Comparison of results from the two models

I created used the multiplot function (defined here and loaded in the hidden portion of the markdown to reduce clutter) to compare the agricultural scores between the two models on histograms with color set to phase of occupation. I excluded the Early Saxon and Early/Mid Saxon phases because these precede the introduction of the heavier plow. If the heavier plow allowed Saxon farmers to spread to clay terrain, the Early Saxon settlements should be located on non-clay terrain types and not be impacted by the adjustments to my model.

sites_sp_mid_late <- sites_sp_recalc[sites_sp_recalc$new == 'mid' | sites_sp_recalc$new == 'mid/late' | sites_sp_recalc$new == 'late'| sites_sp_recalc$new == 'late/med'|sites_sp_recalc$new== 'mid/late/med',]
colnames(sites_sp_mid_late)[5] <- "Phase"
p1 <- ggplot(sites_sp_mid_late, aes(x=recalc, color=Phase, fill=Phase)) + geom_histogram(position="dodge", binwidth= 5) + labs(x="Recalculated Score")
p2 <- ggplot(sites_sp_mid_late, aes(x=score, color=Phase, fill=Phase)) + geom_histogram(position="dodge", binwidth= 5)+ labs(x="Original Score")
multiplot(p2, p1)

I was very surprised to see the sites that scored highly on the agricultural index changed very little as a result of the lowered value of clay soils. I decided to create a plot to go back and look at the Early and Early/Mid Saxon sites. I was very surprised to realized that 4 of these 5 sites dropped in their agricultural model value as a result of the reduction in the score assigned to clay. Therefore, these sites were almost all located on clay terrain. This is the exact opposite of what I expected given the traditional emphasis of the heavy plow as enabling agricultural expansion. I would need to expand my sample of Early Saxon sites in order to confirm this trend.

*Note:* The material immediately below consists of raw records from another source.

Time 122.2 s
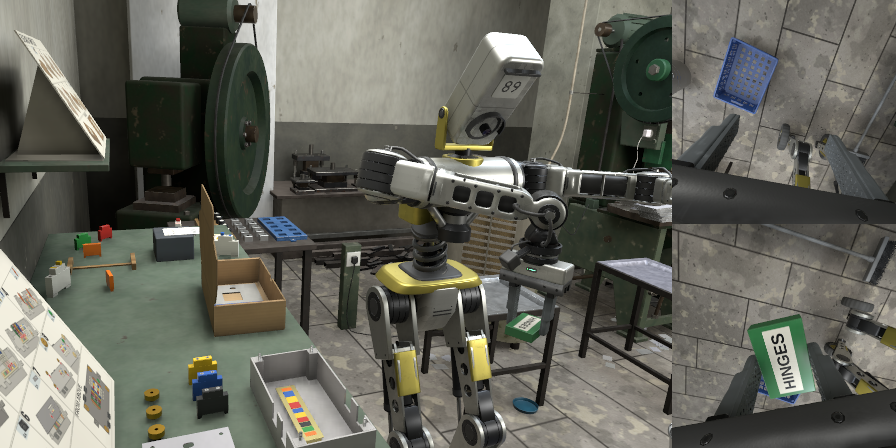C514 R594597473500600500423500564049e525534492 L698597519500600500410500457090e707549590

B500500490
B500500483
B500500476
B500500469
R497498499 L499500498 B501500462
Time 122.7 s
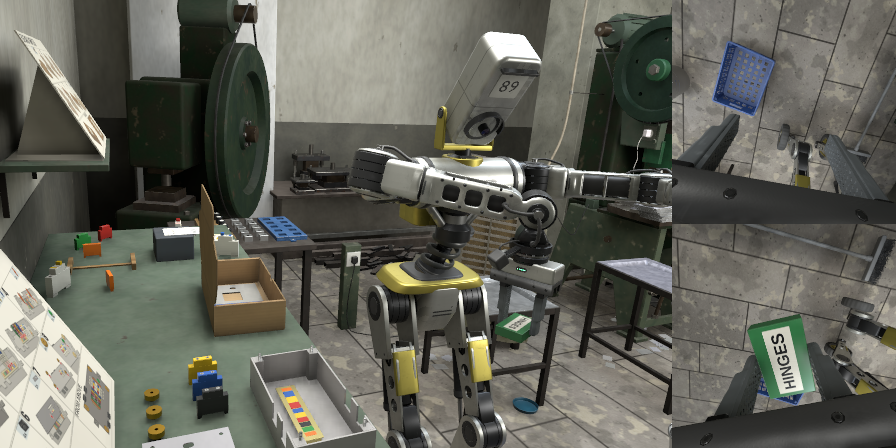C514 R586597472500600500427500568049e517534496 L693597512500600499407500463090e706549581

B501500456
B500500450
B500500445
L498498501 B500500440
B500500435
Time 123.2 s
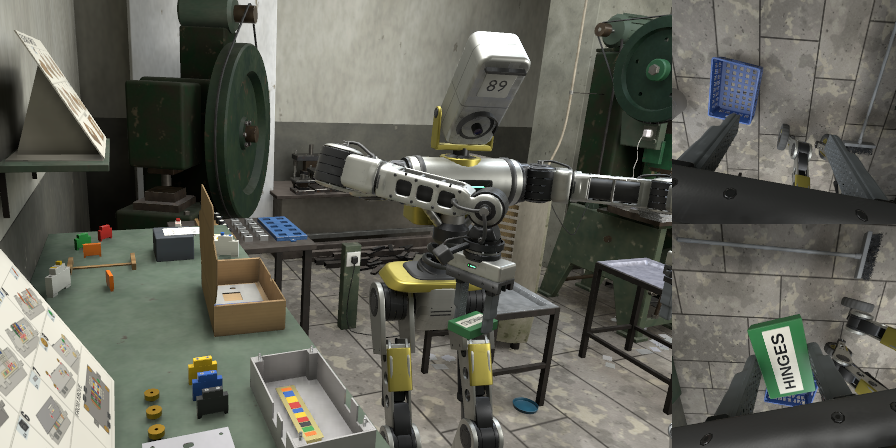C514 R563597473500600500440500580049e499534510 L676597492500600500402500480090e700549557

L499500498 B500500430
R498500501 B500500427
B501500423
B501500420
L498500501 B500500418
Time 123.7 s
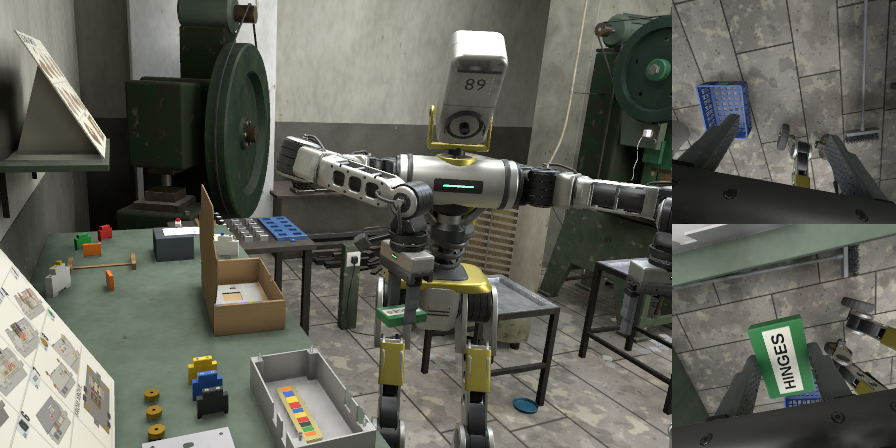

sites_sp_early_mid <- sites_sp_recalc[sites_sp_recalc$new == 'early' | sites_sp_recalc$new == 'early/mid' ,]
colnames(sites_sp_early_mid)[5] <- "Phase"
p1 <- ggplot(sites_sp_early_mid, aes(x=recalc, color=Phase, fill=Phase)) + geom_histogram(position="dodge", binwidth= 5) + labs(x="Recalculated Score") + xlim(50,90)
p2 <- ggplot(sites_sp_early_mid, aes(x=score, color=Phase, fill=Phase)) + geom_histogram(position="dodge", binwidth= 5)+ labs(x="Original Score") + xlim(50, 90)
multiplot(p2, p1)

More Plots

After the surprising results from the adjustment to the clay agricultural value, I decided to play around with the other spatial data parameters. I wanted to see whether there were any strong shifts in the other spatial data parameters across several phases. I was surprised to see that the cultural variable, “nucleation”, produced the most interesting histogram of temporal variation. The Mid Saxon sites tended to have the highest nucleation values while Late Saxon settlements were located in a combination of nucleated and dispersed zones. This could suggest the core of medieval settlement and was established in the Mid Saxon period and expanded outwards to less populated or desirable lands during the Late Saxon period.

colnames(sites_phase_score)[5] <- "Phase"
ggplot(sites_phase_score, aes(x=dem, color=Phase, fill=Phase)) + geom_histogram(position="dodge", binwidth=1)+xlim(0,5) + labs(x="Elevation")

ggplot(sites_phase_score, aes(x=slope, color=Phase, fill=Phase)) + geom_histogram(position="dodge", binwidth=1)+xlim(0,5) + labs(x="slope")

ggplot(sites_phase_score, aes(x=nucleation, color=Phase, fill=Phase)) + geom_histogram(position="dodge", binwidth=1)+xlim(0,5) + labs(x="Nucleation")

ggplot(sites_phase_score, aes(x=temppoly, color=Phase, fill=Phase)) + geom_histogram(position="dodge", binwidth=1)+xlim(3, 6) + labs(x="Temperature")